Pearson correlation analysis showed that the motivation of visitors and the overall rating were significantly positively correlated, with a correlation coefficient of 0.965 (p < 0.01). However, the correlation between the number of behaviors and the overall rating was insignificant. These findings indicate that tourists have higher rating degrees for both modes of active-passive-passive enjoyment and passive-active-passive enjoyment. Motivation and behavior possibilities were high. Therefore, the mutual matching of active and passive was an essential factor to enhance tourists’ experiences in the red and green regions, whereas passive enjoyment was dominant in the blue region. AE-AE—PE exhibited relatively lower motivation and behavior possibilities. It is easy to exhibit active enjoyment if the choice of behavioral possibilities is relatively small, and the psychology can easily generate a vague feeling.
In summary, the two combinations of active enjoyment-passive enjoyment—passive enjoyment and passive enjoyment—active enjoyment—passive enjoyment (D and F in Figure 6) result in a better visitor experience in traditional village tourism. The behavioral and psychological motivation that users can exhibit for landscape services is positively correlated with the visitors’ experience.

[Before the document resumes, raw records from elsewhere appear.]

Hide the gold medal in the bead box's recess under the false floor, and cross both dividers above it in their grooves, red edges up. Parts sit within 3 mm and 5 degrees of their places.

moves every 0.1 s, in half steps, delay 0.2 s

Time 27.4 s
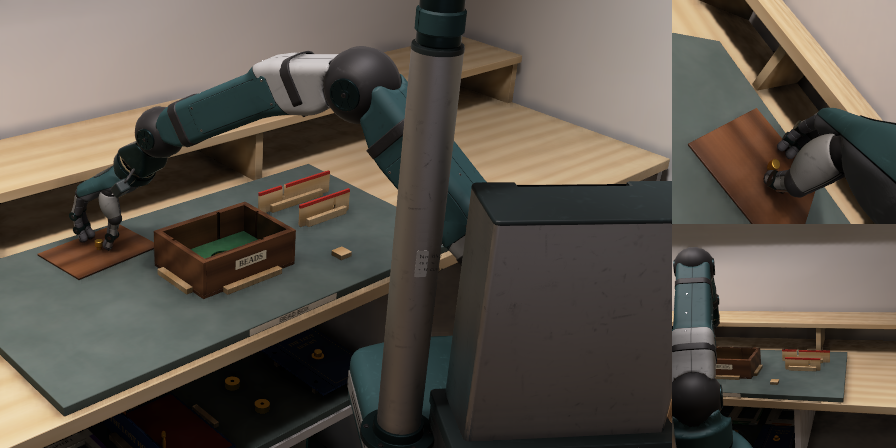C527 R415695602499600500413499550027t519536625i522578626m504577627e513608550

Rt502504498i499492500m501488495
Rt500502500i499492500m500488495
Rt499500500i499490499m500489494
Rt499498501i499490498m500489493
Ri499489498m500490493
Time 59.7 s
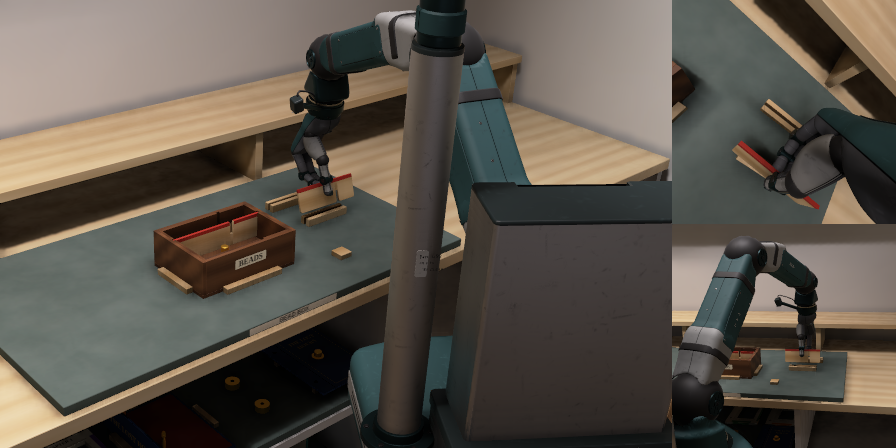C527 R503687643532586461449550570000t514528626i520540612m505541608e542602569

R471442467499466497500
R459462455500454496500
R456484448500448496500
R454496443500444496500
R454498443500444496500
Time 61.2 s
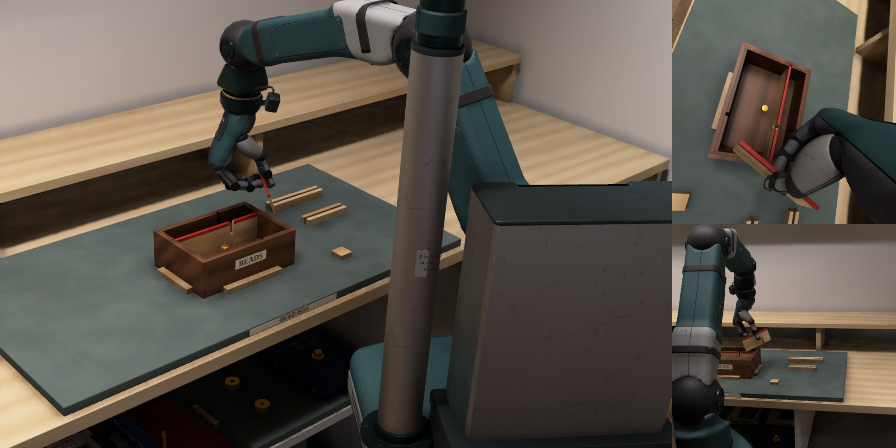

4.4.3. Comparing the Combination between AE and PE in Two Village

The findings indicated that active enjoyment and passive enjoyment occur simultaneously in tourism scenarios (Figure 11). Today’s rural tourism mainly focuses on leisure tourism and does not require specific local tourist spots. However, it requires an adequate relaxing ambiance. Therefore, the definitions of AE and PE are often approximate, and their effective combination improves the experience. For example, experiencing bamboo weaving in a house in a traditional village and experiencing bamboo weaving in a bright city room will bring different experiences as the scene’s atmosphere improves the enjoyability of the activity. This experience excludes the effect of the activity. The value increases through the combination of the activities and the environment. Therefore, exploring the combination between activities and the environment in a specific scene helps in planning and designing.
The combination of designing the spaces, facilities, activities, and exhibitions improves the user experience. In this study, 12 scenes in Gaotiankeng Village were mapped and analyzed. The two villages are traditional villages, and the plan and design measures are typical for traditional village tourism. The two villages are highly rated by tourists in the tourism industry; thus, they were selected for comparison and analysis.
The results showed that Gaotiankeng Village had eight scenes on the right side and four scenes on the left side (Figure 11). Seven scenes were observed on the right area and five scenes on the left area of Yuan village. The Gao Tiankeng village was highly quaint and had more traditional houses, facilities, and landscapes used for planning compared with the Yuan Touli village. The ‘tradition’ was the key word to attract tourists, so developers just renovated some destroyed landscapes. Yuan Touli village was a completely tourism-oriented village with several facilities and landscapes designed to attract tourists. Villages depending on landscape services had more nodes leaning to the right, and villages relying on community service design had more nodes to the left. Several nodes were also observed in the middle combinations. The combination of AE and PE in the scenarios during the whole travel experience is necessary. Analysis showed that the positive emotions of Gao Tiankeng Village were deep red, indicating that the village had mainly the emotion of joy, whereas the overall color of Yuan Touli Village was deep green, indicating that it was mainly characterized by the emotion of excitement. These findings indicate that the scenic environment can increase the joy of tourists, and the addition of community services, such as camping services and hand-made activities, can increase the excitement of tourists.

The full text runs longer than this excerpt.